Tobacco mosaic virus (TMV) is a robust nanotubular nucleoprotein scaffold increasingly employed for the high density presentation of functional molecules such as peptides, fluorescent dyes, and antibodies. We report on its use as advantageous carrier for sensor enzymes. A TMV mutant with a cysteine residue exposed on every coat protein (CP) subunit (TMVCys) enabled the coupling of bifunctional maleimide-polyethylene glycol (PEG)-biotin linkers (TMVCys/Bio). Its surface was equipped with two streptavidin [SA]-conjugated enzymes: glucose oxidase ([SA]-GOx) and horseradish peroxidase ([SA]-HRP). At least 50% of the CPs were decorated with a linker molecule, and all thereof with active enzymes. Upon use as adapter scaffolds in conventional "high-binding" microtiter plates, TMV sticks allowed the immobilization of up to 45-fold higher catalytic activities than control samples with the same input of enzymes.
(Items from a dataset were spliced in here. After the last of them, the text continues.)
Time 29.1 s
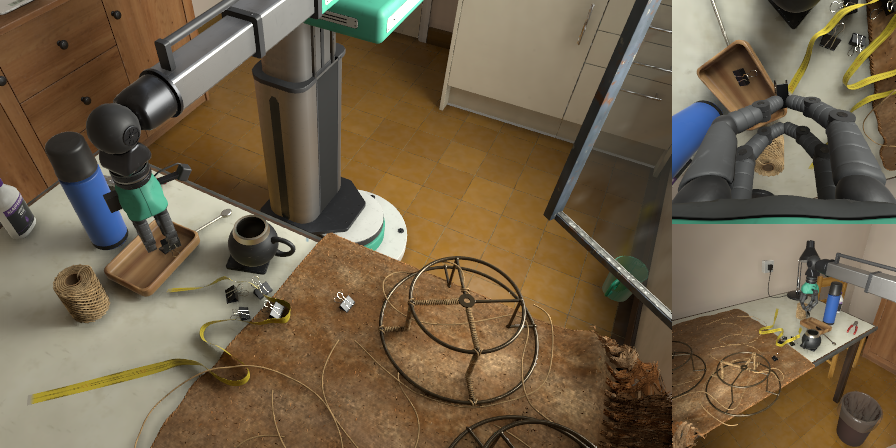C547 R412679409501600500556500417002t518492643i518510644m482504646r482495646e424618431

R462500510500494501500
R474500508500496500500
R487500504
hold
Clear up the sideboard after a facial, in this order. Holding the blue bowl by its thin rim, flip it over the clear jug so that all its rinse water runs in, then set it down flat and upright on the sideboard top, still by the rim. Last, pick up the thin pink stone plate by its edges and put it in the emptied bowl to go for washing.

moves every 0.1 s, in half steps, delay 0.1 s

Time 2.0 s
Moreover, they increased storage stability and reusability in relation to enzymes applied directly to microtiter plate wells. The functionalized TMV adsorbed to solid supports showed a homogeneous distribution of the conjugated enzymes and structural integrity of the nanorods upon transmission electron and atomic force microscopy. The high surface-increase and steric accessibility of the viral scaffolds in combination with the biochemical environment provided by the plant viral coat may explain the beneficial effects. TMV can, thus, serve as a favorable multivalent nanoscale platform for the ordered presentation of bioactive proteins.